GCP Infrastructure Setup - Terraform (Recommended)

Overview

This document will guide you through creating and deploying a new Kubernetes cluster to your existing Google Cloud account, including the creation of all required resources. This process will be completed through the gcloud CLI, the Google Cloud web interface and will involve running Snorkel Flow's Terraform configuration.

Prerequisites and Google Cloud Platform Features:

Complete these prequisites for creating a new cluster in GCP, and enable any GCP features that Snorkel Flow requires to run.

To begin, you will need a few command line tools.
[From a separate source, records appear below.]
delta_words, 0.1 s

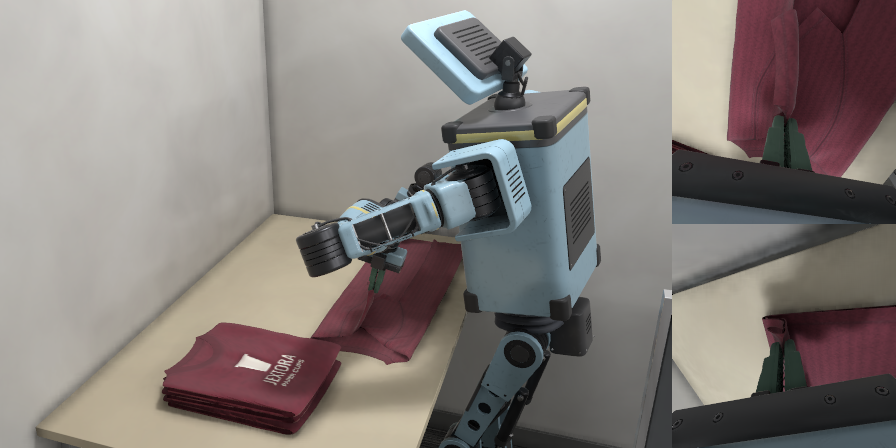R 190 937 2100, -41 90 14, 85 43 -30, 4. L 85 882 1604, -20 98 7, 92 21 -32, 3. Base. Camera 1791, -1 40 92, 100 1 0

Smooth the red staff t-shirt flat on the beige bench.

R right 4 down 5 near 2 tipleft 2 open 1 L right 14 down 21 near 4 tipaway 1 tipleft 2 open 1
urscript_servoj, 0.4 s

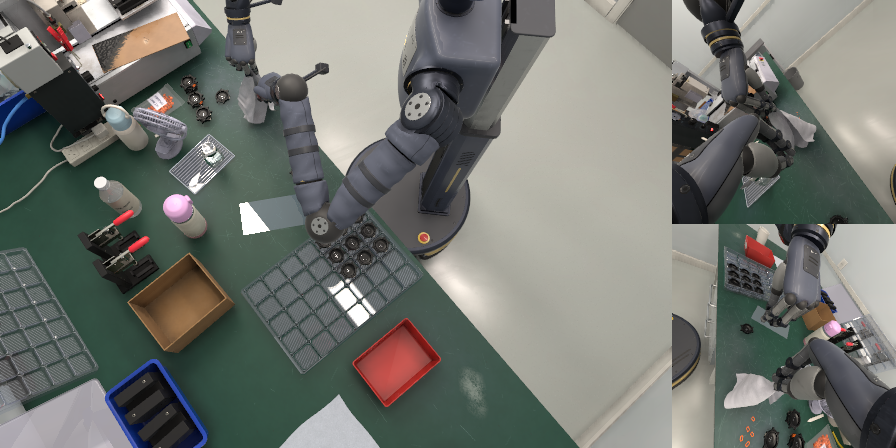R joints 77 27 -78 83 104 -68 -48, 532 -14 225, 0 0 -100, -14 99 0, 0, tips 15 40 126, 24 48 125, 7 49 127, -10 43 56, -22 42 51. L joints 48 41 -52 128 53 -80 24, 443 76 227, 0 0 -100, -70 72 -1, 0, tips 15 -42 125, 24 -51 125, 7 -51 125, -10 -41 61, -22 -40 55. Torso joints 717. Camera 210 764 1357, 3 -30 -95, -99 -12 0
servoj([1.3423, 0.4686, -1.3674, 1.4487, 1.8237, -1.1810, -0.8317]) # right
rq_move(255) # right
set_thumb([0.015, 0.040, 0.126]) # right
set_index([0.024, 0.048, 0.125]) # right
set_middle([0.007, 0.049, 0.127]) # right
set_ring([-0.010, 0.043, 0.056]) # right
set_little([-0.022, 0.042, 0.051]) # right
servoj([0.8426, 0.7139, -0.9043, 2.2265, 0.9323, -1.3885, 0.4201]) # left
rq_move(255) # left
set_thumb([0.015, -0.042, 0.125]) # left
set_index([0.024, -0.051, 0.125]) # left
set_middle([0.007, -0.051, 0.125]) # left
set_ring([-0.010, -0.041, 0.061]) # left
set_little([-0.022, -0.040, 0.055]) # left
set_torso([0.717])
Install the current versions of these tools if they are not already installed.

  1. Instructions to install Helm on your local machine:
  2. Instructions to install Terraform on your local machine:
  3. Create a new project on Google Cloud with associated billing account
  4. The user account that will perform the next steps will also require certain user permissions
  5. List of permissions that will most likely be encompassing, but could also contain some that we don't require.
  6. Create a DNS zone with an associated domain that you own, or if there is a pre-existing DNS zone then you can skip this step.
  7. Install the gcloud CLI and configure access to your project via gcloud init:
  8. Enable the required gcloud APIs

Cluster Deployment (Terraform)

Next, execute a Terraform configuration to create the cluster that Snorkel Flow runs in, alongside any required resources.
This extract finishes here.